Seminars at the Franklin: Bartek Papiez
The Rosalind Franklin Institute is welcoming Bartek Papiez on Thursday 14 November from 10:30.
To watch the seminar online, please sign up via the link below.
RAL site pass holders are welcome to attend in person in the Franklin’s first floor Hub. To join in person, please arrive in the R113 Franklin foyer at least 5 minutes before the start of the seminar and a member of the team will let you into the building.
Title:
Beyond Beautiful Images: AI and Multimodal Data in Healthcare
Abstract:
In recent years, artificial intelligence (AI) has evolved from generating stunning artwork and immersive virtual realities to becoming a transformative force in healthcare, particularly in disease detection and monitoring. While AI’s ability to create visually appealing images often takes centre stage, its true potential lies in diagnosing, predicting, and assessing diseases – transforming how we approach healthcare.

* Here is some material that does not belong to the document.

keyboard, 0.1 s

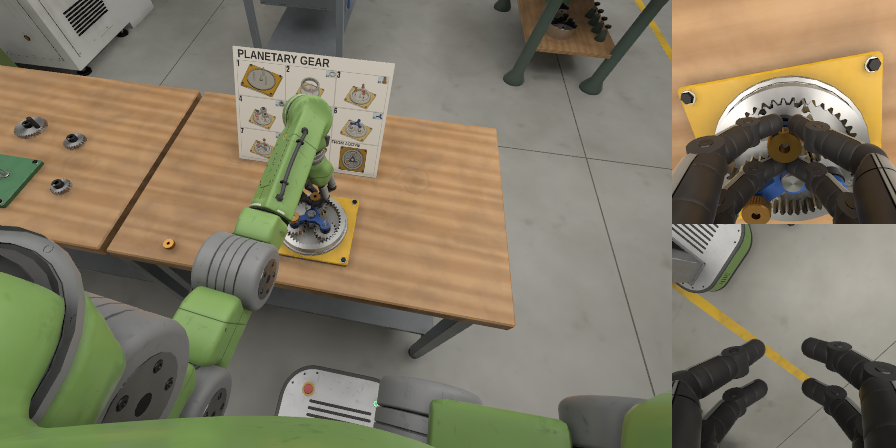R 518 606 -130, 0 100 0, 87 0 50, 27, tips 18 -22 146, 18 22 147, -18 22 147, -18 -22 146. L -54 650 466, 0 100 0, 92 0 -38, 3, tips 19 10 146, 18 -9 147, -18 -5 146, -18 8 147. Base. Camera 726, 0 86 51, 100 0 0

In this talk, I will present several examples of AI-driven multimodal data analysis in healthcare, with a focus on its application in the assessment of spinal diseases and cardiopulmonary conditions. Additionally, I will demonstrate how AI, when integrated with diverse data sources, is driving new discoveries, including the creation of the first digital atlas of foetal brain development. These examples illustrate AI’s power to analyse complex datasets and uncover new insights into human health.
Biography:
At the Big Data Institute, Bartek has established an independent research group the focuses on medical imaging and machine learning. His work focusses on new, multidisciplinary research projects that integrate imaging and non-imaging modalities, driving the development of innovative image analysis and machine leaning algorithms.
Notably, his research projects encompass both the theoretical foundations of AI/ML algorithms (such as image quality, image segmentation, or image registration), and applied AI/ML for longitudinal disease monitoring (using imaging, patient records, and Natural Language Processing), identification of disease therapeutic targets (using imaging and genetic data integration), and more recently, multimodal cancer imaging and radiogenomics.